Summary: Cognitive abnormalities associated with schizophrenia may be traced to altered activity in the thalamus during adolescence.
Source: Columbia University
A team of Columbia University researchers has reported new evidence that cognitive abnormalities seen in neuropsychiatric disorders such as schizophrenia may be traceable to altered activity in the thalamus during adolescence, a time window of heightened vulnerability for schizophrenia.
The research, published on May 19 in the journal Nature Neuroscience, holds promise for a more targeted therapeutic for schizophrenia and other brain disorders where cognitive dysfunction is related to altered prefrontal cortex function.
“Cognitive deficits are central to schizophrenia, but the underlying mechanisms still remain unclear,” said Christoph Kellendonk, Ph.D., associate professor in psychiatry and molecular pharmacology and therapeutics and senior author of the paper.
“This study puts emphasis on the thalamus and its importance during adolescence in regulating prefrontal cortex circuit maturation. We hope that our findings will inspire future studies to disentangle the influences of thalamic nuclei on the prefrontal cortex and cognitive control, paving the way for new treatment options.”
Brain abnormalities seen early
Schizophrenia, a disabling brain disorder characterized by delusional thinking and hallucinations, is typically diagnosed in young adults—with the average age of onset for men in the late teens to the early 20s and for women in the late 20s to early 30s. The abnormal developmental trajectory of the brain appears to be established during development, long before clinical symptoms of the disease appear in early adult life.
The prefrontal cortex—an area of the brain responsible for executive functions, such as planning, working memory, and impulse control—has long been implicated in the pathophysiology of schizophrenia. The thalamus is a structure in the middle of the brain that regulates prefrontal cortex function in the adult. However, its role during adolescent development is elusive.
To test how cortical development may go awry in the disease, Laura Benoit, first author and a MD, Ph.D. graduate student at Columbia, manipulated the activity of thalamic neurons in the brains of mice during adolescence and examined how it affected prefrontal cortex function later in life.

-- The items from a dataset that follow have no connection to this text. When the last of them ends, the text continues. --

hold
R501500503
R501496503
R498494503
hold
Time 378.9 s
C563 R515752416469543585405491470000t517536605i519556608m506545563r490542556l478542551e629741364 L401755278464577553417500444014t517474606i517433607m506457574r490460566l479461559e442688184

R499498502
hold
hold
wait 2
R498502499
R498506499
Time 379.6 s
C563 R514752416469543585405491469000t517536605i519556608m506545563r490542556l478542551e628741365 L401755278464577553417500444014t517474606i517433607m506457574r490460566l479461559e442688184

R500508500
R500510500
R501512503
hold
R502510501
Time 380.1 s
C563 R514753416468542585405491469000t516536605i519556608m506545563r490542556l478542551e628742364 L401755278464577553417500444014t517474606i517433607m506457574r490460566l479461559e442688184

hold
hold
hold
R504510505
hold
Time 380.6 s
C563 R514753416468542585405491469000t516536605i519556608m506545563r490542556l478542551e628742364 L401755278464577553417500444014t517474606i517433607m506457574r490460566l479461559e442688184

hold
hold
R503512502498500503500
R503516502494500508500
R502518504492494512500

Rescuing cognitive impairment
The scientists discovered that thalamic inhibition during adolescence led to adult deficits in attentional set shifting—a form of cognitive flexibility that is impaired in individuals with schizophrenia. Strikingly, excitation of the thalamus during adulthood reversed the cognitive deficit in mice with developmentally altered cortical function.
“This shows that even in a developmentally altered brain, boosting thalamic function can still rescue cognitive impairments,” said Sarah Canetta, Ph.D., Assistant Professor in Psychiatry who co-led the study with Dr. Kellendonk and Alexander Harris, MD, Ph.D., Assistant Professor in Psychiatry.
“Our findings in the mouse suggest a neurodevelopmental framework in which the thalamus plays an important role in shaping the maturation of the prefrontal cortex. It has translational relevance, particularly for schizophrenia, and proposes a treatment strategy for enhancing cognition in humans.”
The study, “Adolescent thalamic inhibition leads to long-lasting impairments in schizophrenia,” was conducted in collaboration with the Center for Theoretical Neuroscience at Columbia’s Zuckerman Mind Brain Behavior Institute. Stefano Fusi, Ph.D., professor of neuroscience and principal investigator, and Lorenzo Posani, a postdoctoral research scientist, contributed to the research.
Adolescent thalamic inhibition leads to long-lasting impairments in prefrontal cortex function
Impaired cortical maturation is a postulated mechanism in the etiology of neurodevelopmental disorders, including schizophrenia.
In the sensory cortex, activity relayed by the thalamus during a postnatal sensitive period is essential for proper cortical maturation. Whether thalamic activity also shapes prefrontal cortical maturation is unknown.
We show that inhibiting the mediodorsal and midline thalamus in mice during adolescence leads to a long-lasting decrease in thalamo–prefrontal projection density and reduced excitatory drive to prefrontal neurons. It also caused prefrontal-dependent cognitive deficits during adulthood associated with disrupted prefrontal cross-correlations and task outcome encoding.
Thalamic inhibition during adulthood had no long-lasting consequences. Exciting the thalamus in adulthood during a cognitive task rescued prefrontal cross-correlations, task outcome encoding and cognitive deficits. These data point to adolescence as a sensitive window of thalamocortical circuit maturation.
Furthermore, by supporting prefrontal network activity, boosting thalamic activity provides a potential therapeutic strategy for rescuing cognitive deficits in neurodevelopmental disorders.